Researchers at East Lansing’s Michigan State University and nine other institutions have received $2.8 million from the National Science Foundation to further develop the concept for a Scalable Cyberinfrastructure Institute for Multi-Messenger Astrophysics, or SCIMMA, which uses observations of light, gravitational waves, and particles to understand extreme events in the universe.
For example, the observation of gravitational waves and light from the collision of two neutron stars in 2017 helped explain the origin of heavy elements, allowed an independent measurement of the expansion of the universe, and confirmed the association between neutron-star mergers and gamma-ray bursts.
“Multi-messenger astrophysics is a data-intensive science in its infancy that is already transforming our understanding of the universe,” says Patrick Brady, a physics professor at the University of Wisconsin-Milwaukee, which is one of the collaborating organizations, and director of the Leonard E. Parker Center for Gravitation, Cosmology, and Astrophysics.
“The promise of multi-messenger astrophysics, however, can be realized only if sufficient cyberinfrastructure is available to rapidly handle, combine, and analyze the very large-scale distributed data from all types of astronomical measurements. The conceptualization phase of SCIMMA will balance rapid prototyping, novel algorithm development, and software sustainability to accelerate scientific discovery over the next decade and more.”

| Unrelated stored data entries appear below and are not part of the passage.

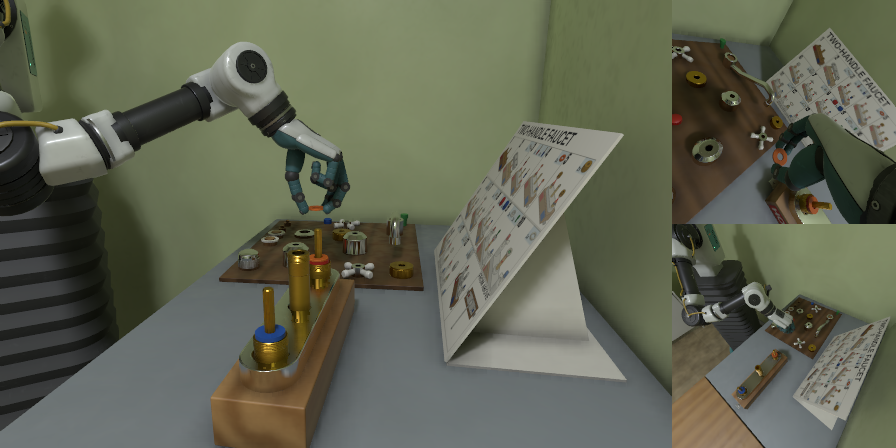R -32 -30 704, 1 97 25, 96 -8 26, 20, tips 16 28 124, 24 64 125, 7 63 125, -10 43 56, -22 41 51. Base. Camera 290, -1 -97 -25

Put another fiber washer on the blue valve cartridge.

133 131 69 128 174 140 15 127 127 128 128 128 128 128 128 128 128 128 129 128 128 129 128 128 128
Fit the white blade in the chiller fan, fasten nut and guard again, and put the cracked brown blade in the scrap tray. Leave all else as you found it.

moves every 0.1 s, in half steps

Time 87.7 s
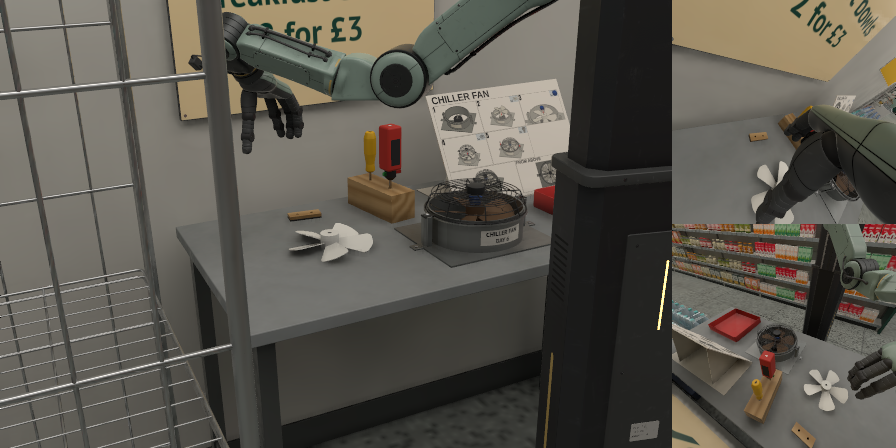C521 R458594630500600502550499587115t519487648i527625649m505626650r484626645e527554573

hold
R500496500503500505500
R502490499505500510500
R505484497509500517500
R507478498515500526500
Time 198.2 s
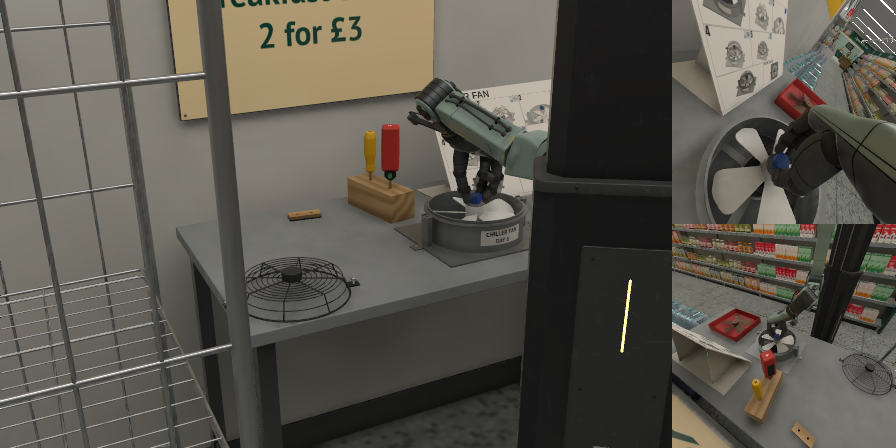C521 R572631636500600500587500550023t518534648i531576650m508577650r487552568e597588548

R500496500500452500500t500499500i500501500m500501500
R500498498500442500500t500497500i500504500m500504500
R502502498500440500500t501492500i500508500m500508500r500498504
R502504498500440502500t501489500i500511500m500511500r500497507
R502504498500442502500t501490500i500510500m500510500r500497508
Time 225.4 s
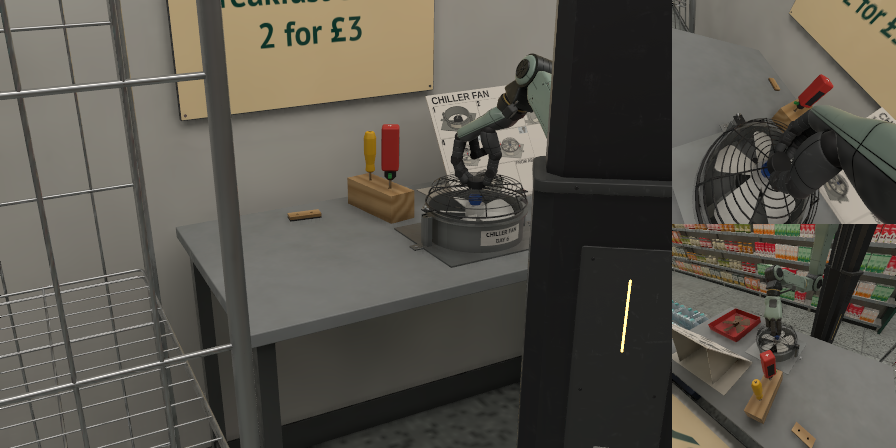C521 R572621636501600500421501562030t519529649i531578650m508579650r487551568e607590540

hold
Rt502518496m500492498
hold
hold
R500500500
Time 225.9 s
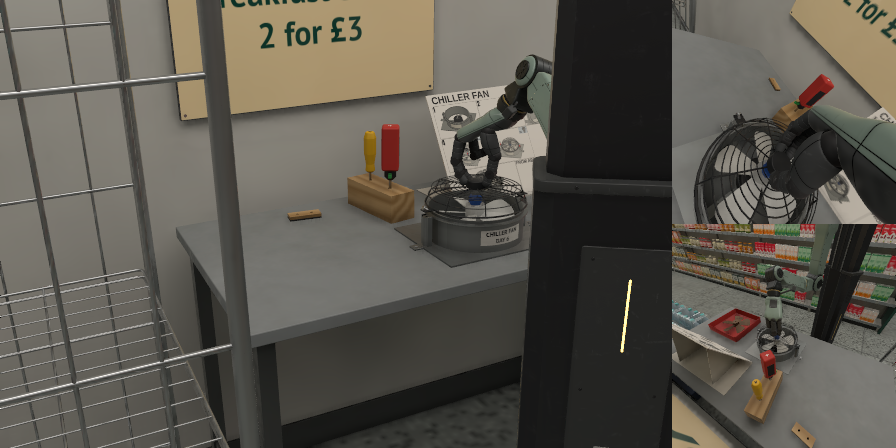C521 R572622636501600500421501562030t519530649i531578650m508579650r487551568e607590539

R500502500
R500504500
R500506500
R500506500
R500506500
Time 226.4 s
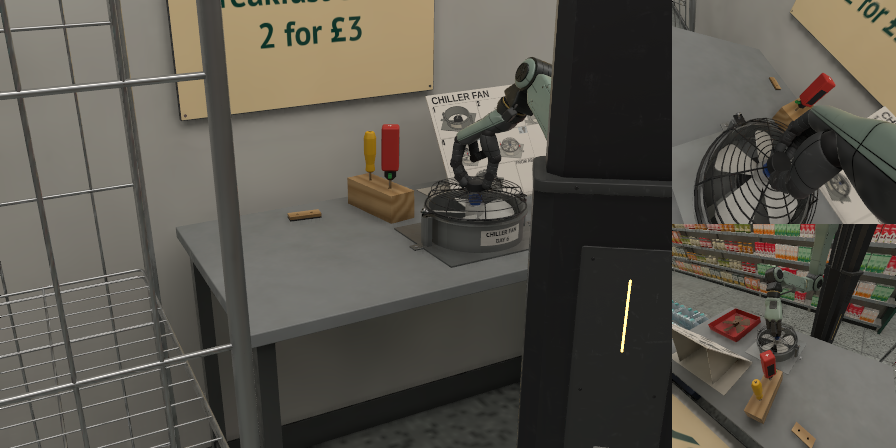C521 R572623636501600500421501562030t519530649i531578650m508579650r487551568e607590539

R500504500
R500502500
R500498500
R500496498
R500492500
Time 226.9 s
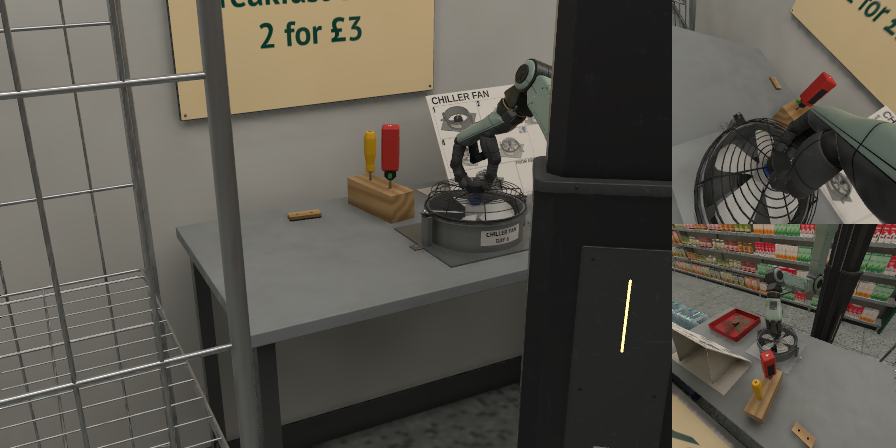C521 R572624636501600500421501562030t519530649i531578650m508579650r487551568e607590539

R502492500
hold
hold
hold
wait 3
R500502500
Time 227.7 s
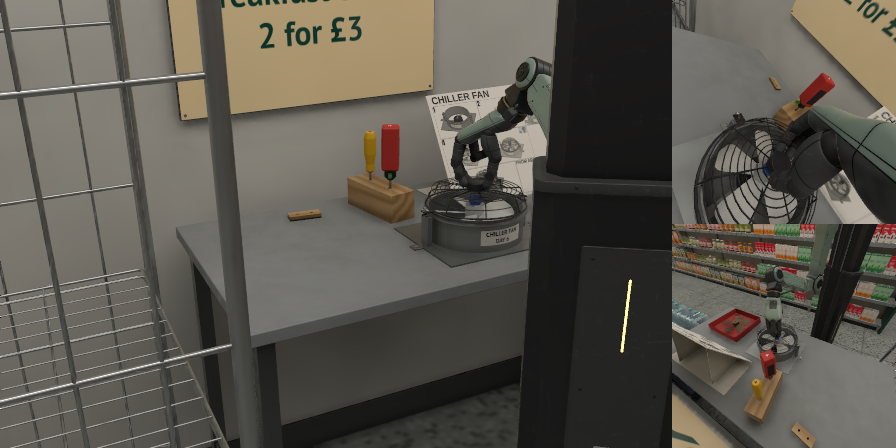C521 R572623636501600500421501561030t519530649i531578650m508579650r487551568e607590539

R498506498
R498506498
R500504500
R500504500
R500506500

The goal of the project is to create computing systems to help scientists interpret observations. SCIMMA will facilitate global collaboration, going beyond the capabilities of any single institution or team.
“SCIMMA is bringing data scientists, computer scientists, astronomers, astro-particle physicists, and gravitational-wave physicists together to leverage NSF investments in large astronomical facilities and cyberinfrastructure,” says Amy Walton, program director of the NSF Office of Advanced Cyberinfrastructure.
These investments include the Laser Interferometer Gravitational-Wave Observatory, located in Washington and Louisiana, funded by the National Science Foundation, and operated by the California Institute of Technology and the Massachusetts Institute of Technology; IceCube Neutrino Observatory, located in Antarctica, funded by the National Science Foundation, and with the University of Wisconsin-Madison as the lead institution; the Large Synoptic Survey Telescope, located in Chile, headquartered in Arizona, and funded by the National Science Foundation and the Department of Energy Office of Science; and multiple cosmic ray and neutrino observatories.
Project collaborators include Columbia University, Cornell University Center for Advanced Computing and the Department of Astronomy, Las Cumbres Observatory, Pennsylvania State University-University Park, University of California-Santa Barbara, National Center for Supercomputing Applications, University of Illinois at Urbana-Champaign, Texas Advanced Computing Center at The University of Texas at Austin, and the University of Washington.
The project’s two-year conceptualization phase began Sept. 1. Along with the project’s main goal, this phase will include education and training curriculum designed to enhance the STEM workforce.
In related news, MSU received a gift from Doug Meijer and the Meijer Foundation to help create a theranostics clinic. It will include a cyclotron-equipped radiopharmacy focusing on manufacturing diagnostic and therapeutic radiopharmaceuticals for both clinical and research use, and PET/MR scanner in a new building at the MSU Grand Rapids Innovation Park. The building will be named for Meijer, a cancer survivor. The gift’s value was not disclosed.
“The Meijer Family has always been passionate about health care, and I am thankful to have the ability to carry that passion forward,” says Meijer. “This new medical innovation building will help save lives and improve the quality of life for many people through remarkable cancer-fighting technology. Patients will no longer have to travel overseas to receive needed treatment. I am living proof this technology works.”
A groundbreaking for the Doug Meijer Medical Innovation Center is scheduled for Nov. 18.
“The initiative supported by this generous gift could have a tremendous impact on health care by helping detect disease sooner, offering more effective and less invasive treatments, eliminating unnecessary procedures, reducing side effects, and increasing time in remission,” says Dr. Samuel L. Stanley Jr., president of MSU. “This innovative partnership between MSU, the western Michigan community, and business participants could ultimately improve patients’ quality of life and help cut health care costs. It is this type of global impact that MSU strives to accomplish, and with generous gifts like this, we can do just that.”
In June, Health Innovation Partners and MSU signed a long-term lease for the development of a medical innovation building and parking structure at the MSU Grand Rapids Innovation Park. The first building at the site, the MSU Grand Rapids Research Center, opened in September 2017. The Doug Meijer Innovation Facility is expected to open in late 2021.